10:45 〜 11:00
[ACG32-06] Seasonal prediction of North American temperature extremes in the GFDL SPEAR forecast system
★Invited Papers
キーワード:temperature extremes, prediction, seasonal, North America, GFDL SPEAR
Skillful prediction of temperature extremes on seasonal scales is beneficial to multiple sectors. This study shows that the frequency of North American summertime (June–August) hot days and wintertime (December-February) cold days is skillfully predicted several months in advance in the newly developed Geophysical Fluid Dynamics Laboratory (GFDL) Seamless System for Prediction and Earth System Research (SPEAR) seasonal forecast system. Using a statistical optimization method, the average predictability time, we identify three large-scale components of the frequency of North American summer hot days that are predictable with significant correlation skill. It is shown that global warming, SST anomalies in the North Pacific, North Atlantic, tropical Pacific and local soil moisture anomalies all contribute to the skill.
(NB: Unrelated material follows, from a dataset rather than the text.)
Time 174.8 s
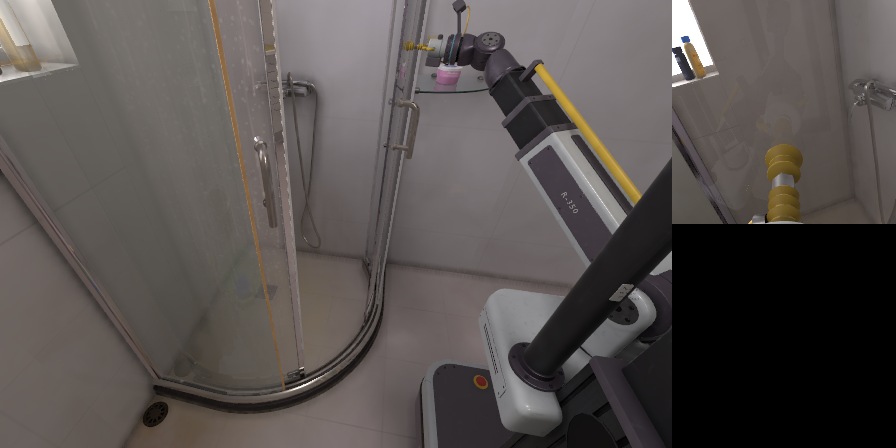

We also identify three predictable components of North American winter cold extremes that are skillfully predicted on seasonal scales. The predictability sources of cold extremes are the external radiative forcing, central Pacific El Nino and snow anomalies over mid-to-high latitudes of the North American continent. Potential application of this study is to reconstruct predictions of temperature extremes based upon the most predictable components, which has shown higher skill than model raw predictions.